I stood on the sparkling shore with tiny ripples of water caressing my feet.  A hand rested over my eyes, shielding them from the too bright sun when he caught my eye.  Actually, it was his bright, yellow swimsuit that caught my gaze, but it was the rest of him that kept it.  Muscular, tan, dark hair and arresting blue eyes, he was stunning.

This is my first memory of him.  Sun-dappled.  Brilliant.  I guard it closely because it is all I have now to keep me company.

We speak only when spoken to, and then only from necessity.  He works late and so do I.  We live side by side, but a chasm separates us.  We are completely alone in our togetherness.  Neither of us can stand the emptiness of the house, our marriage, the hollowness of our dual lives.  Likewise, neither of us is willing to chink away at the walls we have carefully built up to protect ourselves.  These walls of protection are also our prison.  They shield us from hurt and vulnerability just as easily as they deny us love and laughter.

            Who can say when we cemented the first bricks in the wall?  Was it the year he forgot my birthday or was it one of the many times I rolled away from him in bed and said I was too tired?  Perhaps it began when he started working late.  Maybe it was when I got my promotion.  I was so thrilled with a new sense of “me”, I forgot to notice how he felt.  When did we start spending more time apart than together?  I can hardly remember, it happened so gradually.

            Every bit of resentment harbored, each angry thought, cements together the singular events.  Taken alone, they seem harmless enough, but collectively, now stand as a veritable fortress between us.
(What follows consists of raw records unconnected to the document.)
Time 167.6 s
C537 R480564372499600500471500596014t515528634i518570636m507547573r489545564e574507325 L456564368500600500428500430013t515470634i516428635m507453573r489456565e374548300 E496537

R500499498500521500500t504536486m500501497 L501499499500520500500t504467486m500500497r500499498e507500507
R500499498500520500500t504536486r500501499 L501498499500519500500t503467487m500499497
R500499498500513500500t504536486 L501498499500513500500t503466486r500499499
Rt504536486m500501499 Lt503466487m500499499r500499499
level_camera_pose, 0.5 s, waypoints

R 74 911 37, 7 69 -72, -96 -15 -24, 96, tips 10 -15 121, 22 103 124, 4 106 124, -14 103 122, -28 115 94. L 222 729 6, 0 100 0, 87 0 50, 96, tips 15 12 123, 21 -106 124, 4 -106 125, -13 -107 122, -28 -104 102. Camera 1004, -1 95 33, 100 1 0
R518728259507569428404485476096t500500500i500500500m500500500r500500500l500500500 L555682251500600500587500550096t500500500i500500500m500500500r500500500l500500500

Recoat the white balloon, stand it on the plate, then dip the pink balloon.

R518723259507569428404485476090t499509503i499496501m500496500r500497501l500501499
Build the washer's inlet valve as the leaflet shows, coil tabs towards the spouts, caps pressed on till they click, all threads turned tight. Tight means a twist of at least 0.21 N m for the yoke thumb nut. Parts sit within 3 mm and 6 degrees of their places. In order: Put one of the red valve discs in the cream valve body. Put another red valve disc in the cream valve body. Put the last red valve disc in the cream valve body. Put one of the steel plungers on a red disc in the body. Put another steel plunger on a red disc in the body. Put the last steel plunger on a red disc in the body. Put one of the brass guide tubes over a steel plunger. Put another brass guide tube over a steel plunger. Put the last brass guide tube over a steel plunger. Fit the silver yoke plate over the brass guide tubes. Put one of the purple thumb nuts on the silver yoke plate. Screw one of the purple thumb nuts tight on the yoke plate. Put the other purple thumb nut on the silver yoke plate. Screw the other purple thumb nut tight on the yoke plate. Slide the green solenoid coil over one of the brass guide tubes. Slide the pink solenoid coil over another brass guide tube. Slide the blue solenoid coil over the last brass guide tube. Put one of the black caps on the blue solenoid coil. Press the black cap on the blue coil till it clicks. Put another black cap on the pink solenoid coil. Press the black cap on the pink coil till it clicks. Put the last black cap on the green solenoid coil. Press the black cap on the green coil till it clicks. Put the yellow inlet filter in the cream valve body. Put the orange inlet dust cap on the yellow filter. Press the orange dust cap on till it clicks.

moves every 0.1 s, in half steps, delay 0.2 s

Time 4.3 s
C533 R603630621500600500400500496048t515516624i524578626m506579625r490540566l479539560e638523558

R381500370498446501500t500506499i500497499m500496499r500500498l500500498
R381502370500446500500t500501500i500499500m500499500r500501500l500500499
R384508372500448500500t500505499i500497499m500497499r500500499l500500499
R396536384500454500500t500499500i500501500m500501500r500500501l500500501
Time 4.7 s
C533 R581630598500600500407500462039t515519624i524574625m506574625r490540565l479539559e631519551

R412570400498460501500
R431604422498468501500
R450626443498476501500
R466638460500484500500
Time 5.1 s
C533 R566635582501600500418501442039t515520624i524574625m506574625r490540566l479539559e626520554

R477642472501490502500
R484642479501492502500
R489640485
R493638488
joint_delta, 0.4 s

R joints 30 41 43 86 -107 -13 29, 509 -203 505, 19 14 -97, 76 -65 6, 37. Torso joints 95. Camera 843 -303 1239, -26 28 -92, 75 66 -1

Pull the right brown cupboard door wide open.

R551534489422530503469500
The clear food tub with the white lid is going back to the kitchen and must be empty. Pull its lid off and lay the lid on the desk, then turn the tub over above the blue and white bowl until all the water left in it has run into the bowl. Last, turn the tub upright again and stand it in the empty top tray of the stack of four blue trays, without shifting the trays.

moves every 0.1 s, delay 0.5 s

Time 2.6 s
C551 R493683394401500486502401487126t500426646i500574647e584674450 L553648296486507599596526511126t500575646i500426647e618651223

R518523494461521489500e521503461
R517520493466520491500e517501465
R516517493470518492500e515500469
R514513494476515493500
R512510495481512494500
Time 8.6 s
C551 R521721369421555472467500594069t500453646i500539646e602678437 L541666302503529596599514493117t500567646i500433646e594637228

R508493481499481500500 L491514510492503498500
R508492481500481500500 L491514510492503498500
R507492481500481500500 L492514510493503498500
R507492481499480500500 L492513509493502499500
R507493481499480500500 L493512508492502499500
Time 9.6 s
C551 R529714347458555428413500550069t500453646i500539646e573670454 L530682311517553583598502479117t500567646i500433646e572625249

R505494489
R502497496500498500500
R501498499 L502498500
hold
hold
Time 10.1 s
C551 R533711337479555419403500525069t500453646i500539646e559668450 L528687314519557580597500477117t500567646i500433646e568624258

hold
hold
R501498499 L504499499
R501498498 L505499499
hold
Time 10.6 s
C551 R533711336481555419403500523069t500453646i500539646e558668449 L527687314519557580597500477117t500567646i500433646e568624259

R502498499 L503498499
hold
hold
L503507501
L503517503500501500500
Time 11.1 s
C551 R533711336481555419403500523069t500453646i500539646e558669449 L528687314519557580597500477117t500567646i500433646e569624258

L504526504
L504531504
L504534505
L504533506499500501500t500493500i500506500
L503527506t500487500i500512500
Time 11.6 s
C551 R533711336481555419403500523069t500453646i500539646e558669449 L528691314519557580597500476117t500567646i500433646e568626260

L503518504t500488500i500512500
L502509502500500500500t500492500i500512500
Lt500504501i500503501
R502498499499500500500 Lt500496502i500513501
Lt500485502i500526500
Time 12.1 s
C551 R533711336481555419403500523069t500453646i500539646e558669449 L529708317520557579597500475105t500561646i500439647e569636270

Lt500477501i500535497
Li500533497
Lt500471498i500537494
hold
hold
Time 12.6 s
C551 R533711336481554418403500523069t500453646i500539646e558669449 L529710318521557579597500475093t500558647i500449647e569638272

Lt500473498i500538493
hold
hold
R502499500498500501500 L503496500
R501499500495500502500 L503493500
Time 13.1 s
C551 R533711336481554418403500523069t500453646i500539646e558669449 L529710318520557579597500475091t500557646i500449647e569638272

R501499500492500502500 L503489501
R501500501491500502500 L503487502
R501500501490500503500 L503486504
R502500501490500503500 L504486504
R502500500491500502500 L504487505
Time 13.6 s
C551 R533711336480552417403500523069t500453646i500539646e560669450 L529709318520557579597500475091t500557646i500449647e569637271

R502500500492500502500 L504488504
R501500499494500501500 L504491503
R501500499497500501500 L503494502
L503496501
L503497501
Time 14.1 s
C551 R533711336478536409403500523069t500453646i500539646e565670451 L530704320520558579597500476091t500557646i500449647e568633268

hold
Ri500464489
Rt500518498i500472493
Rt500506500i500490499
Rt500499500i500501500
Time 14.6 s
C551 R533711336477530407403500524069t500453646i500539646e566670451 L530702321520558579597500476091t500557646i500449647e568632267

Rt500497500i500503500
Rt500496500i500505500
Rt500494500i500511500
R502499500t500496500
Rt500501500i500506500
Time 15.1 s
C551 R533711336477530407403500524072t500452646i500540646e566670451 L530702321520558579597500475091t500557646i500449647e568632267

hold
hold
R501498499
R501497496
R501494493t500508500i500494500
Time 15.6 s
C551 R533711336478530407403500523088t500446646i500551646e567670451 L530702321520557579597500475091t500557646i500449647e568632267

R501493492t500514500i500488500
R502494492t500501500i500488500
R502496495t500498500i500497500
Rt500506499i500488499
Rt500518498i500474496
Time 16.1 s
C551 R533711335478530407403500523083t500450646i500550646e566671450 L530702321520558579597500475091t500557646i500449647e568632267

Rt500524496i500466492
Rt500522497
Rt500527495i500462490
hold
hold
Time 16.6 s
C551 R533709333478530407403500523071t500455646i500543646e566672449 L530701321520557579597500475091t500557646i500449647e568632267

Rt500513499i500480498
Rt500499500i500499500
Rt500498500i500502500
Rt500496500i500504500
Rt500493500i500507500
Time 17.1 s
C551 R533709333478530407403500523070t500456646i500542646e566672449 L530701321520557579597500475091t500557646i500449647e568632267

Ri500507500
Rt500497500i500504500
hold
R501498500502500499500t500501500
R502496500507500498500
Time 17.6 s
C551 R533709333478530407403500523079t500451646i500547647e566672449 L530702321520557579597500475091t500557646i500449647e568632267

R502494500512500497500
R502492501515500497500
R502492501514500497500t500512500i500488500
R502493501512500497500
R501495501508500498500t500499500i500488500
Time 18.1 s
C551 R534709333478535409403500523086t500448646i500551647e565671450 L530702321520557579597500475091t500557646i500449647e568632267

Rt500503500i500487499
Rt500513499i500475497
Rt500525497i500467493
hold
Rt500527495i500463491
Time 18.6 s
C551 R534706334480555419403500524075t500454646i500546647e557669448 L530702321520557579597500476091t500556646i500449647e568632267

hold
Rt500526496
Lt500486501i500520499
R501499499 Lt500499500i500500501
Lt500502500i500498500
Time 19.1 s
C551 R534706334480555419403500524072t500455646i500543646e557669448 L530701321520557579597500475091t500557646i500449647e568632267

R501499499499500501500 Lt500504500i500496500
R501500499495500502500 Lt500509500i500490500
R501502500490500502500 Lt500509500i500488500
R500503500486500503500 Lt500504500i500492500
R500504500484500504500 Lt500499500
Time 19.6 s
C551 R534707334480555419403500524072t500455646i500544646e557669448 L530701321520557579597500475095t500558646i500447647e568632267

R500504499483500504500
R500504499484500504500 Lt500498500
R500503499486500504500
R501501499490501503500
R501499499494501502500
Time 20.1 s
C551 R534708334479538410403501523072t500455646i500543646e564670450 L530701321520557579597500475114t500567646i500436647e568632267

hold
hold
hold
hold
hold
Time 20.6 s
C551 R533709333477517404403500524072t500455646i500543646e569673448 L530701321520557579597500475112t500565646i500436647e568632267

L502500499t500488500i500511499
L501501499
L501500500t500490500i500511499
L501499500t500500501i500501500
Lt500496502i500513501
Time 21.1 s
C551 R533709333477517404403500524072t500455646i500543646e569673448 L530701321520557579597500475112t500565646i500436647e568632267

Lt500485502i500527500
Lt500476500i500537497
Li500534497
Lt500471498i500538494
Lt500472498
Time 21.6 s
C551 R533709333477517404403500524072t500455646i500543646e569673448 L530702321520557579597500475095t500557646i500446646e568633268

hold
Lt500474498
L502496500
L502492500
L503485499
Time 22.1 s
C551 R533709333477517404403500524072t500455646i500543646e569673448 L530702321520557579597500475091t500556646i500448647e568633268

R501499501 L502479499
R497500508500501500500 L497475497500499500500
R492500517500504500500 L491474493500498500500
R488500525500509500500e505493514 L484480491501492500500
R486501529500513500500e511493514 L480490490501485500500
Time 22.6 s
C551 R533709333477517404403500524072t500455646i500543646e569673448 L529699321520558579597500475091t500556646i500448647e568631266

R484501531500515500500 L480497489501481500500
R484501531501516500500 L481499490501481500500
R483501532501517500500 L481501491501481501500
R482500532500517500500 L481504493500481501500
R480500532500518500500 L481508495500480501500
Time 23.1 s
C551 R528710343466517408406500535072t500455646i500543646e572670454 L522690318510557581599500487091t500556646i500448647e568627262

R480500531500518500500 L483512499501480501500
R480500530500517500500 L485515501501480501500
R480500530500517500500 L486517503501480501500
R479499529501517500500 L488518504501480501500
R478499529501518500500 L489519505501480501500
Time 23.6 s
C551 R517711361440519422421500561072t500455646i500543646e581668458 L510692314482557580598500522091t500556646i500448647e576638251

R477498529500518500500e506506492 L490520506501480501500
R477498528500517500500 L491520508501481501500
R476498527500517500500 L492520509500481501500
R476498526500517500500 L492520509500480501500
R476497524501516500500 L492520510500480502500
            I want to be brave, brandish my tools, and start chipping away at our differences, but always I am held back by the two false friends I cling to, weariness and apathy.  It puzzles me that the easy warmth and caring, a trademark in my other relationships, eludes me so perfectly in this one, the one that matters most.

            He comes home late.  Again.  For the first time in ages, I wait up for him, cradled in the softness of the bed.  Our bed.  A look of confusion and surprise crosses his face momentary and then…hope.